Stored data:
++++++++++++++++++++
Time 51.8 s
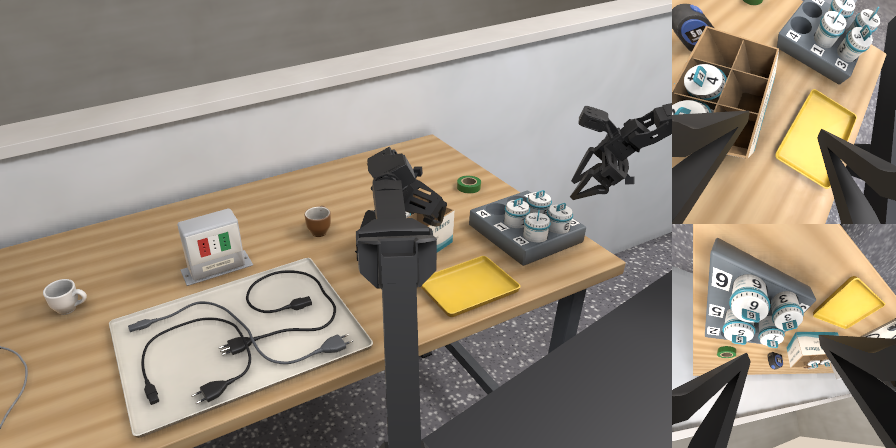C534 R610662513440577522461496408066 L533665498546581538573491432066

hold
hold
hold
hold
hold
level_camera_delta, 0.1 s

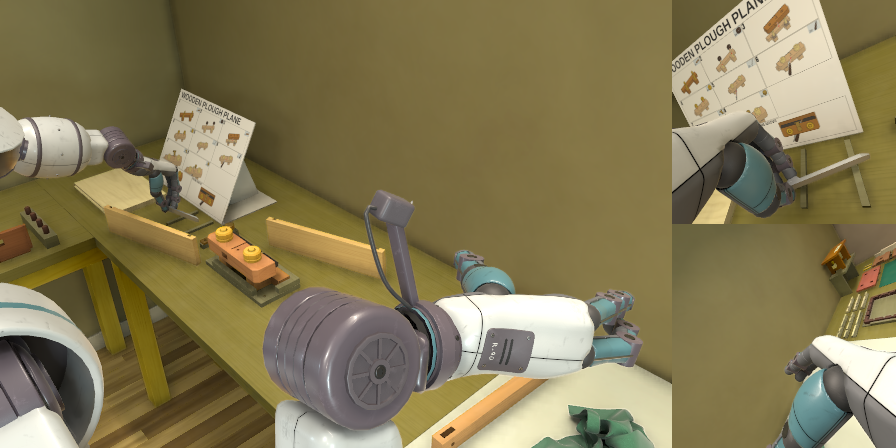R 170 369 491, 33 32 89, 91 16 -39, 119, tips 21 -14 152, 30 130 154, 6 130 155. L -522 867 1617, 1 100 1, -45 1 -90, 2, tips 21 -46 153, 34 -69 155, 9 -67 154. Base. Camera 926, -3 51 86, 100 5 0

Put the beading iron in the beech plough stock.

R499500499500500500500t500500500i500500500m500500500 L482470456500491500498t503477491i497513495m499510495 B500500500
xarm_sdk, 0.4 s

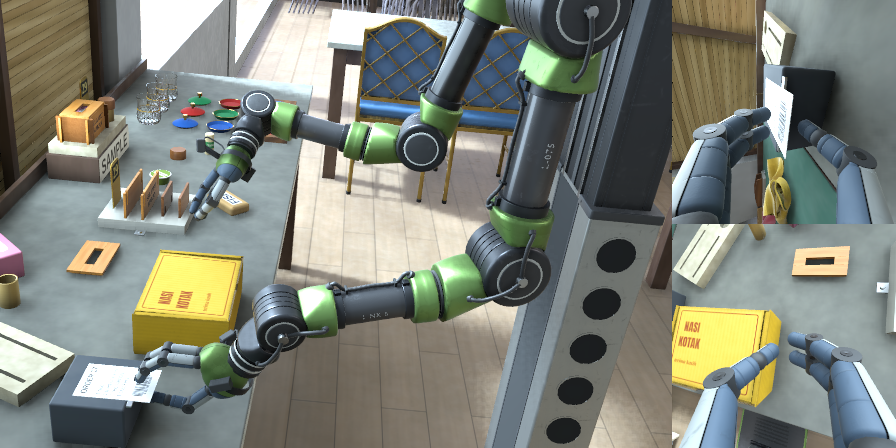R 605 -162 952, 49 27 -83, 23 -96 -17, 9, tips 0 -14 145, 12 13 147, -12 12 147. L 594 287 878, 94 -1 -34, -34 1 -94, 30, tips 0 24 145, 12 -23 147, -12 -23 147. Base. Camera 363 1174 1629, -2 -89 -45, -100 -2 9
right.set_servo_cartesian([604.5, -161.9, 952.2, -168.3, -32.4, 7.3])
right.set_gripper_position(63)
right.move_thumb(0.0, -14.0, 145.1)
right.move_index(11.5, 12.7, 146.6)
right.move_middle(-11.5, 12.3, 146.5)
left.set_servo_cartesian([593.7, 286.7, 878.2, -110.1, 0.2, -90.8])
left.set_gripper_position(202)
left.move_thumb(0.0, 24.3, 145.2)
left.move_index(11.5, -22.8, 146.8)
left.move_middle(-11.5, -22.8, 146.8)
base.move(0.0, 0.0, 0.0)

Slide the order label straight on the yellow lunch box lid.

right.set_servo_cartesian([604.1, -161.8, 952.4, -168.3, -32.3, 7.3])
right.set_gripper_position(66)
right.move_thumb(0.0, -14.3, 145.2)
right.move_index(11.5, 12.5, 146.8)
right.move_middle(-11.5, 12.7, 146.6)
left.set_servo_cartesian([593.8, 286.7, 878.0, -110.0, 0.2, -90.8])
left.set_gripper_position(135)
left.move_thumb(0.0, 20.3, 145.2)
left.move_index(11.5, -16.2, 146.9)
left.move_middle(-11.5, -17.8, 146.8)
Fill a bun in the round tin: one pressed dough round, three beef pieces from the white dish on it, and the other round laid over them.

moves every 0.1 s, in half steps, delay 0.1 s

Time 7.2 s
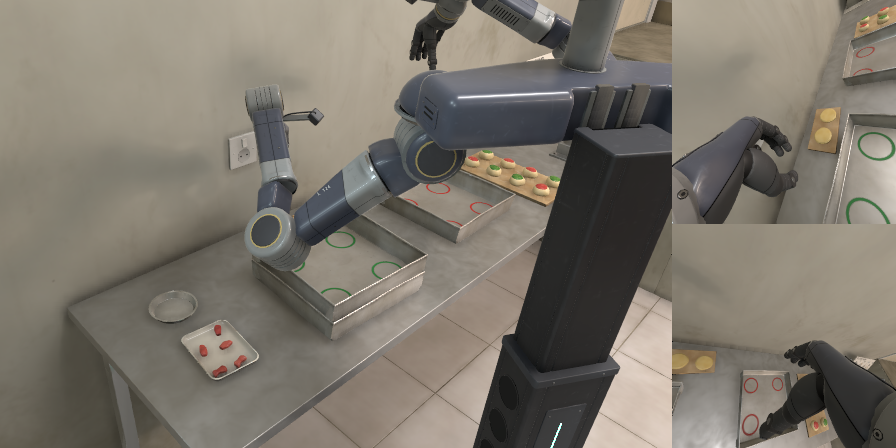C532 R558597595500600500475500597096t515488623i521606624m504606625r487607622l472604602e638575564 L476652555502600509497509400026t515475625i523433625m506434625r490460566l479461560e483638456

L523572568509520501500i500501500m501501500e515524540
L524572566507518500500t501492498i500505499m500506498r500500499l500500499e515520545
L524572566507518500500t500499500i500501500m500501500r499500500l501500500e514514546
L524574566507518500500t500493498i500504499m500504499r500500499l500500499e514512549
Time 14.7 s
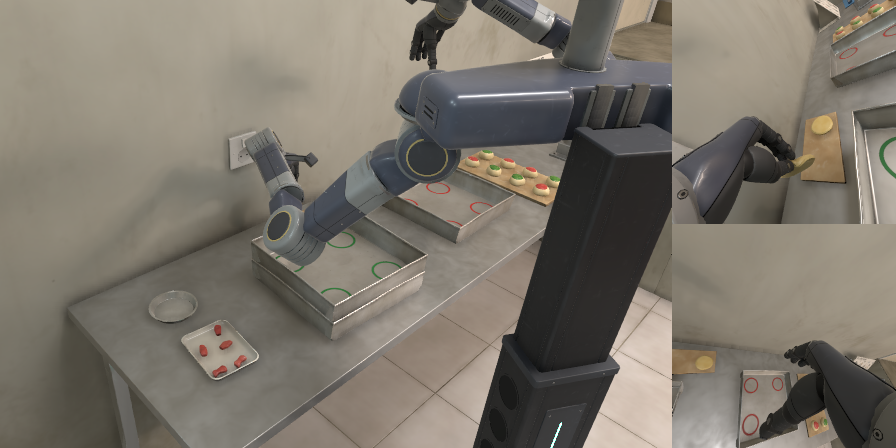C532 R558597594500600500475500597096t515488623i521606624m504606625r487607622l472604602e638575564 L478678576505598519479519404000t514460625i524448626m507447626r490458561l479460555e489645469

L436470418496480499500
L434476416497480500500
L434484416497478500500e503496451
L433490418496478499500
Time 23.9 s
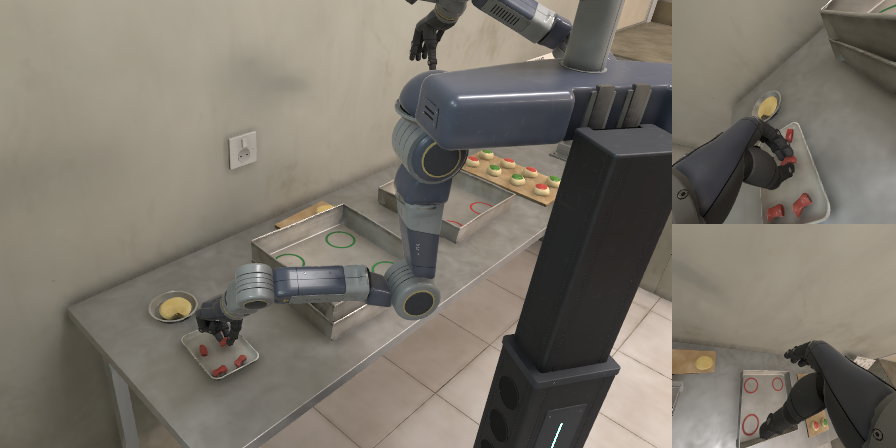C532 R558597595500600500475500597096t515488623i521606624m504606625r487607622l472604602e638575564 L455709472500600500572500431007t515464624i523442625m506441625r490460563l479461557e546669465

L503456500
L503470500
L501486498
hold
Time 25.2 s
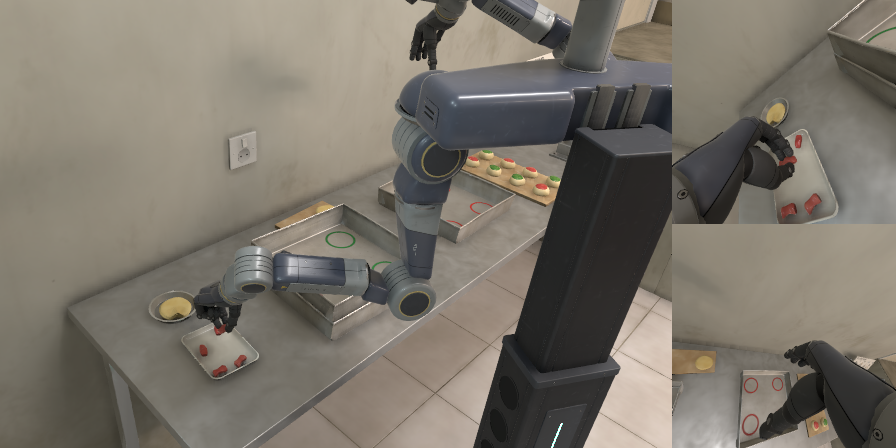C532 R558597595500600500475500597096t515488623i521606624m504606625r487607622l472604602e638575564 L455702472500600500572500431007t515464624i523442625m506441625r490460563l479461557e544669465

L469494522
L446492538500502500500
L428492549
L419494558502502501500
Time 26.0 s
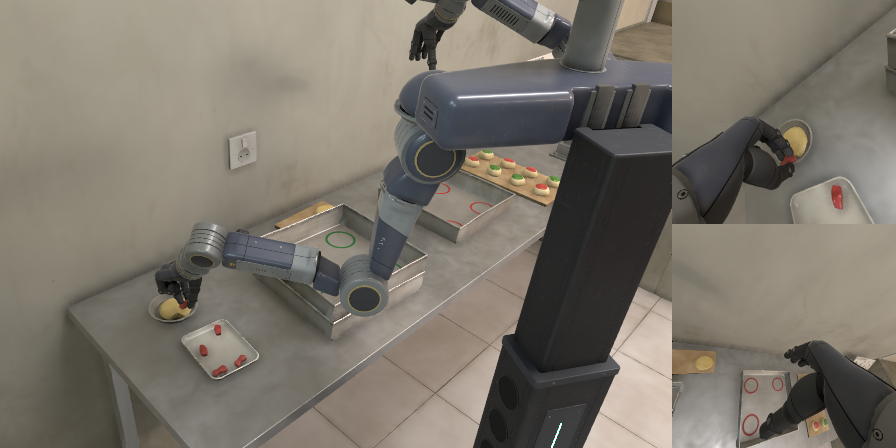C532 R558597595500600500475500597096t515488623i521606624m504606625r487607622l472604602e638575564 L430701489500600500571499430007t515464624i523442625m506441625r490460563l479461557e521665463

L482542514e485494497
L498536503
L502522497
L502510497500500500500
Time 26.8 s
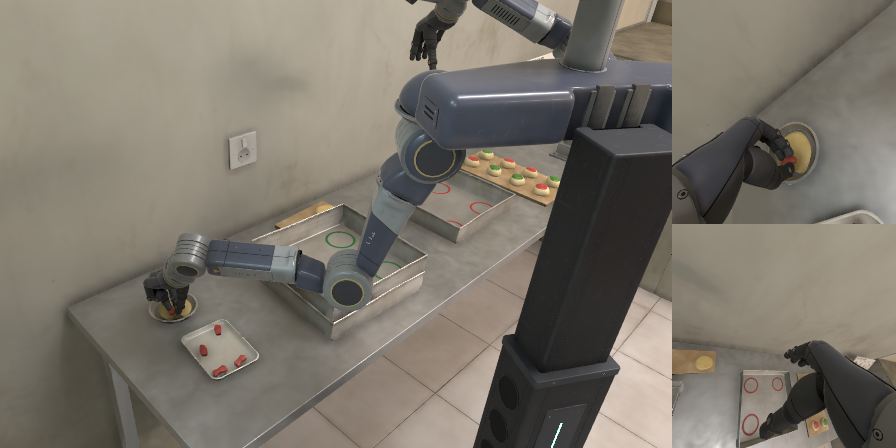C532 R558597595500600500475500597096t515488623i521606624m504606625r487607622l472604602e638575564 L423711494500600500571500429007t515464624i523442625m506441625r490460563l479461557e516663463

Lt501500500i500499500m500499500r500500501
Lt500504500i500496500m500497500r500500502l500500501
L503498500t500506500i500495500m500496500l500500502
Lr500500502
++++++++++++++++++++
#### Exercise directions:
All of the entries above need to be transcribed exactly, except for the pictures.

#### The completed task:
Time 51.8 s
C534 R610662513440577522461496408066 L533665498546581538573491432066

hold
hold
hold
hold
hold
level_camera_delta, 0.1 s

R 170 369 491, 33 32 89, 91 16 -39, 119, tips 21 -14 152, 30 130 154, 6 130 155. L -522 867 1617, 1 100 1, -45 1 -90, 2, tips 21 -46 153, 34 -69 155, 9 -67 154. Base. Camera 926, -3 51 86, 100 5 0

Put the beading iron in the beech plough stock.

R499500499500500500500t500500500i500500500m500500500 L482470456500491500498t503477491i497513495m499510495 B500500500
xarm_sdk, 0.4 s

R 605 -162 952, 49 27 -83, 23 -96 -17, 9, tips 0 -14 145, 12 13 147, -12 12 147. L 594 287 878, 94 -1 -34, -34 1 -94, 30, tips 0 24 145, 12 -23 147, -12 -23 147. Base. Camera 363 1174 1629, -2 -89 -45, -100 -2 9
right.set_servo_cartesian([604.5, -161.9, 952.2, -168.3, -32.4, 7.3])
right.set_gripper_position(63)
right.move_thumb(0.0, -14.0, 145.1)
right.move_index(11.5, 12.7, 146.6)
right.move_middle(-11.5, 12.3, 146.5)
left.set_servo_cartesian([593.7, 286.7, 878.2, -110.1, 0.2, -90.8])
left.set_gripper_position(202)
left.move_thumb(0.0, 24.3, 145.2)
left.move_index(11.5, -22.8, 146.8)
left.move_middle(-11.5, -22.8, 146.8)
base.move(0.0, 0.0, 0.0)

Slide the order label straight on the yellow lunch box lid.

right.set_servo_cartesian([604.1, -161.8, 952.4, -168.3, -32.3, 7.3])
right.set_gripper_position(66)
right.move_thumb(0.0, -14.3, 145.2)
right.move_index(11.5, 12.5, 146.8)
right.move_middle(-11.5, 12.7, 146.6)
left.set_servo_cartesian([593.8, 286.7, 878.0, -110.0, 0.2, -90.8])
left.set_gripper_position(135)
left.move_thumb(0.0, 20.3, 145.2)
left.move_index(11.5, -16.2, 146.9)
left.move_middle(-11.5, -17.8, 146.8)
Fill a bun in the round tin: one pressed dough round, three beef pieces from the white dish on it, and the other round laid over them.

moves every 0.1 s, in half steps, delay 0.1 s

Time 7.2 s
C532 R558597595500600500475500597096t515488623i521606624m504606625r487607622l472604602e638575564 L476652555502600509497509400026t515475625i523433625m506434625r490460566l479461560e483638456

L523572568509520501500i500501500m501501500e515524540
L524572566507518500500t501492498i500505499m500506498r500500499l500500499e515520545
L524572566507518500500t500499500i500501500m500501500r499500500l501500500e514514546
L524574566507518500500t500493498i500504499m500504499r500500499l500500499e514512549
Time 14.7 s
C532 R558597594500600500475500597096t515488623i521606624m504606625r487607622l472604602e638575564 L478678576505598519479519404000t514460625i524448626m507447626r490458561l479460555e489645469

L436470418496480499500
L434476416497480500500
L434484416497478500500e503496451
L433490418496478499500
Time 23.9 s
C532 R558597595500600500475500597096t515488623i521606624m504606625r487607622l472604602e638575564 L455709472500600500572500431007t515464624i523442625m506441625r490460563l479461557e546669465

L503456500
L503470500
L501486498
hold
Time 25.2 s
C532 R558597595500600500475500597096t515488623i521606624m504606625r487607622l472604602e638575564 L455702472500600500572500431007t515464624i523442625m506441625r490460563l479461557e544669465

L469494522
L446492538500502500500
L428492549
L419494558502502501500
Time 26.0 s
C532 R558597595500600500475500597096t515488623i521606624m504606625r487607622l472604602e638575564 L430701489500600500571499430007t515464624i523442625m506441625r490460563l479461557e521665463

L482542514e485494497
L498536503
L502522497
L502510497500500500500
Time 26.8 s
C532 R558597595500600500475500597096t515488623i521606624m504606625r487607622l472604602e638575564 L423711494500600500571500429007t515464624i523442625m506441625r490460563l479461557e516663463

Lt501500500i500499500m500499500r500500501
Lt500504500i500496500m500497500r500500502l500500501
L503498500t500506500i500495500m500496500l500500502
Lr500500502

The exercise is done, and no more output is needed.